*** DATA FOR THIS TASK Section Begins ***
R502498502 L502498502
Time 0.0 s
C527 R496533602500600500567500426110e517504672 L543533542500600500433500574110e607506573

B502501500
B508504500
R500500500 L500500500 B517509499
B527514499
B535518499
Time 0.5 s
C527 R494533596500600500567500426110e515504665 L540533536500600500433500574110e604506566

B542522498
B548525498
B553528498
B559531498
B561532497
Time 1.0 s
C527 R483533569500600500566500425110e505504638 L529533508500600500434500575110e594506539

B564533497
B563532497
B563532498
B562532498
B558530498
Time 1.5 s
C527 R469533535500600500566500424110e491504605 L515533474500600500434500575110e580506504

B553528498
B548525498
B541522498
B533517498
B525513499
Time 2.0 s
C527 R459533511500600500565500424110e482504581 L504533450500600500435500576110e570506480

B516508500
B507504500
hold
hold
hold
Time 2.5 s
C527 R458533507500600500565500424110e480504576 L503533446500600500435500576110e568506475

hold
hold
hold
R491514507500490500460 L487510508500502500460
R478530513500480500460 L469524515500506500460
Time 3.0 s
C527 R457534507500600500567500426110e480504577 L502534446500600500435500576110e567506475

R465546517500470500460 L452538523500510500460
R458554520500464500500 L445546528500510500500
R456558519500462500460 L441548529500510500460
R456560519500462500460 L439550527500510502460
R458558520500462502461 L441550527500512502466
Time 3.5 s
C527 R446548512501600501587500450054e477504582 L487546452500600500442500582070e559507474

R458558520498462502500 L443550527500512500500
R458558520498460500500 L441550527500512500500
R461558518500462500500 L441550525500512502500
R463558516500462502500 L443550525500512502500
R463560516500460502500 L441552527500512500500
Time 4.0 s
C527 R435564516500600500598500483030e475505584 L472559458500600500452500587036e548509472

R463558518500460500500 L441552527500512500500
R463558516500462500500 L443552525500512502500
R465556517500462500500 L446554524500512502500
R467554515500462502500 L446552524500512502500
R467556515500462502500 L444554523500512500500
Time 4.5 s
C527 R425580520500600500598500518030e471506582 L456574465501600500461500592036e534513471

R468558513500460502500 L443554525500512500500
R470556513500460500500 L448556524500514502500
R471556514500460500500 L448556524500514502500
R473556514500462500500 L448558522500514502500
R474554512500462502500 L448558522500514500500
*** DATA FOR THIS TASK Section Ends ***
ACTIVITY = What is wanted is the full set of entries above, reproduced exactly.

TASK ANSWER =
R502498502 L502498502
Time 0.0 s
C527 R496533602500600500567500426110e517504672 L543533542500600500433500574110e607506573

B502501500
B508504500
R500500500 L500500500 B517509499
B527514499
B535518499
Time 0.5 s
C527 R494533596500600500567500426110e515504665 L540533536500600500433500574110e604506566

B542522498
B548525498
B553528498
B559531498
B561532497
Time 1.0 s
C527 R483533569500600500566500425110e505504638 L529533508500600500434500575110e594506539

B564533497
B563532497
B563532498
B562532498
B558530498
Time 1.5 s
C527 R469533535500600500566500424110e491504605 L515533474500600500434500575110e580506504

B553528498
B548525498
B541522498
B533517498
B525513499
Time 2.0 s
C527 R459533511500600500565500424110e482504581 L504533450500600500435500576110e570506480

B516508500
B507504500
hold
hold
hold
Time 2.5 s
C527 R458533507500600500565500424110e480504576 L503533446500600500435500576110e568506475

hold
hold
hold
R491514507500490500460 L487510508500502500460
R478530513500480500460 L469524515500506500460
Time 3.0 s
C527 R457534507500600500567500426110e480504577 L502534446500600500435500576110e567506475

R465546517500470500460 L452538523500510500460
R458554520500464500500 L445546528500510500500
R456558519500462500460 L441548529500510500460
R456560519500462500460 L439550527500510502460
R458558520500462502461 L441550527500512502466
Time 3.5 s
C527 R446548512501600501587500450054e477504582 L487546452500600500442500582070e559507474

R458558520498462502500 L443550527500512500500
R458558520498460500500 L441550527500512500500
R461558518500462500500 L441550525500512502500
R463558516500462502500 L443550525500512502500
R463560516500460502500 L441552527500512500500
Time 4.0 s
C527 R435564516500600500598500483030e475505584 L472559458500600500452500587036e548509472

R463558518500460500500 L441552527500512500500
R463558516500462500500 L443552525500512502500
R465556517500462500500 L446554524500512502500
R467554515500462502500 L446552524500512502500
R467556515500462502500 L444554523500512500500
Time 4.5 s
C527 R425580520500600500598500518030e471506582 L456574465501600500461500592036e534513471

R468558513500460502500 L443554525500512500500
R470556513500460500500 L448556524500514502500
R471556514500460500500 L448556524500514502500
R473556514500462500500 L448558522500514502500
R474554512500462502500 L448558522500514500500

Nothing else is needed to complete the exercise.